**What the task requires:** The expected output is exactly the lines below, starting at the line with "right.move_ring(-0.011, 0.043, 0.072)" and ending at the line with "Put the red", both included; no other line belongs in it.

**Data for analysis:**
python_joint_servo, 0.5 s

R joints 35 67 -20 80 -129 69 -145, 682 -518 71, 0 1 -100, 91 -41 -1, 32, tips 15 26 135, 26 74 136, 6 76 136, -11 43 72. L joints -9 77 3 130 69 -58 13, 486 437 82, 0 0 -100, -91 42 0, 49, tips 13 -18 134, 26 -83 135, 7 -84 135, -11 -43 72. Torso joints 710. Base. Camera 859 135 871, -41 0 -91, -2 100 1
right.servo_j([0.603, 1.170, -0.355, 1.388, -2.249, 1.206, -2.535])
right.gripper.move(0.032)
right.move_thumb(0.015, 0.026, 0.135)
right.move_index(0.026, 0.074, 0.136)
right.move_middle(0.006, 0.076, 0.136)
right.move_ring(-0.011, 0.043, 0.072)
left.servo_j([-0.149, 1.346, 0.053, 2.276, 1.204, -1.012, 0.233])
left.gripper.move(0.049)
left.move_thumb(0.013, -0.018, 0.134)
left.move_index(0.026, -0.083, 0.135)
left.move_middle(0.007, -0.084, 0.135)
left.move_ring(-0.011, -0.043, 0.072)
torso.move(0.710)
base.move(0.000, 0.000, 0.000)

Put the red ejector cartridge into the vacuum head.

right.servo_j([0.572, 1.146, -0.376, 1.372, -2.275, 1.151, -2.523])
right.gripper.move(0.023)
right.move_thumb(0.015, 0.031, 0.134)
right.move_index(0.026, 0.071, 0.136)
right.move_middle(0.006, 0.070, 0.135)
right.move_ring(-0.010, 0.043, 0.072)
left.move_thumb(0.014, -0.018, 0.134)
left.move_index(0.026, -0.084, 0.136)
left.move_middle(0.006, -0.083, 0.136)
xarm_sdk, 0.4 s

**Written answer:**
right.move_ring(-0.011, 0.043, 0.072)
left.servo_j([-0.149, 1.346, 0.053, 2.276, 1.204, -1.012, 0.233])
left.gripper.move(0.049)
left.move_thumb(0.013, -0.018, 0.134)
left.move_index(0.026, -0.083, 0.135)
left.move_middle(0.007, -0.084, 0.135)
left.move_ring(-0.011, -0.043, 0.072)
torso.move(0.710)
base.move(0.000, 0.000, 0.000)

Put the red ejector cartridge into the vacuum head.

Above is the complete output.